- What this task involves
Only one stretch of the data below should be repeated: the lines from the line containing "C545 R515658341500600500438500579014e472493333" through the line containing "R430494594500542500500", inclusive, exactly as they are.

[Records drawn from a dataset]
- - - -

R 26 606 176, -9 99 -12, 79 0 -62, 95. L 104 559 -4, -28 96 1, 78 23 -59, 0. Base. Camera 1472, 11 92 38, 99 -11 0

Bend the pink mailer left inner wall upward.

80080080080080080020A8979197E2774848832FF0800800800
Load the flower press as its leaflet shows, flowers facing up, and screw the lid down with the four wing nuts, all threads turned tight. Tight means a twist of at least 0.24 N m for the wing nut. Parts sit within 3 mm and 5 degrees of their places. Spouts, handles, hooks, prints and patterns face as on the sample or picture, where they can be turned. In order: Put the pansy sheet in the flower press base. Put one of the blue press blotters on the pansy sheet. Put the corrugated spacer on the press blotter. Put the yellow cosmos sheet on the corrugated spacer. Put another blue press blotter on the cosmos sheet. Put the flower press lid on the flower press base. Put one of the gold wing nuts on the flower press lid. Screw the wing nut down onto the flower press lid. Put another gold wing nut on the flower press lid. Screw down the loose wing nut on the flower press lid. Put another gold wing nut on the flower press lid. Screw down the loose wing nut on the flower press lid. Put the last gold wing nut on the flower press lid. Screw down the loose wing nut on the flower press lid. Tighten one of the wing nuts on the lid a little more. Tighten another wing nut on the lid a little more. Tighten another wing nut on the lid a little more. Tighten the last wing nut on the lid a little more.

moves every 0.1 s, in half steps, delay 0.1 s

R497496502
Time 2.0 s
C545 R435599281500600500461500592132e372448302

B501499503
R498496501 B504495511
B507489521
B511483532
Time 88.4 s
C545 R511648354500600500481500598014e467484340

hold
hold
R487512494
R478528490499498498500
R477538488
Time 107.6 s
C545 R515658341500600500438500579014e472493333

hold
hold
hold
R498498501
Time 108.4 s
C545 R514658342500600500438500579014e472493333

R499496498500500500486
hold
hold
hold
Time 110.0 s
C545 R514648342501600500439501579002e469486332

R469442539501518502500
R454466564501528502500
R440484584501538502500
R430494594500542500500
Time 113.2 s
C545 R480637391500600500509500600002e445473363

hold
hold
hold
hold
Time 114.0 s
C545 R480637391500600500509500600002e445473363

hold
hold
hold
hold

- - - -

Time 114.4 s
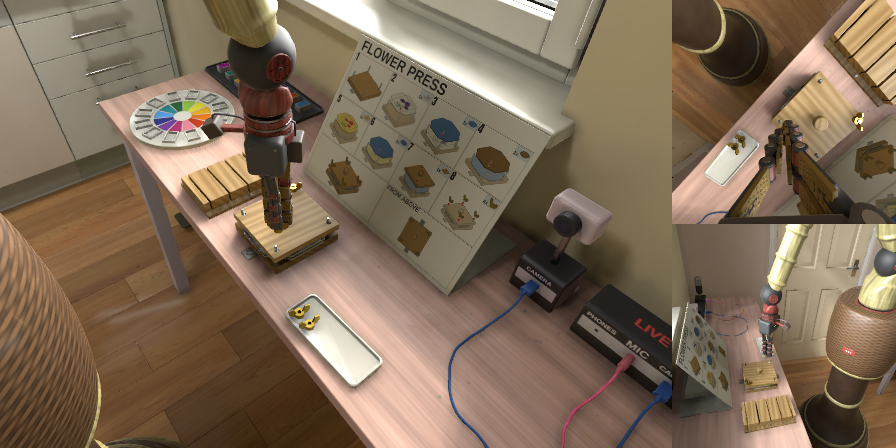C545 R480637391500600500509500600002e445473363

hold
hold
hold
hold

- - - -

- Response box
C545 R515658341500600500438500579014e472493333

hold
hold
hold
R498498501
Time 108.4 s
C545 R514658342500600500438500579014e472493333

R499496498500500500486
hold
hold
hold
Time 110.0 s
C545 R514648342501600500439501579002e469486332

R469442539501518502500
R454466564501528502500
R440484584501538502500
R430494594500542500500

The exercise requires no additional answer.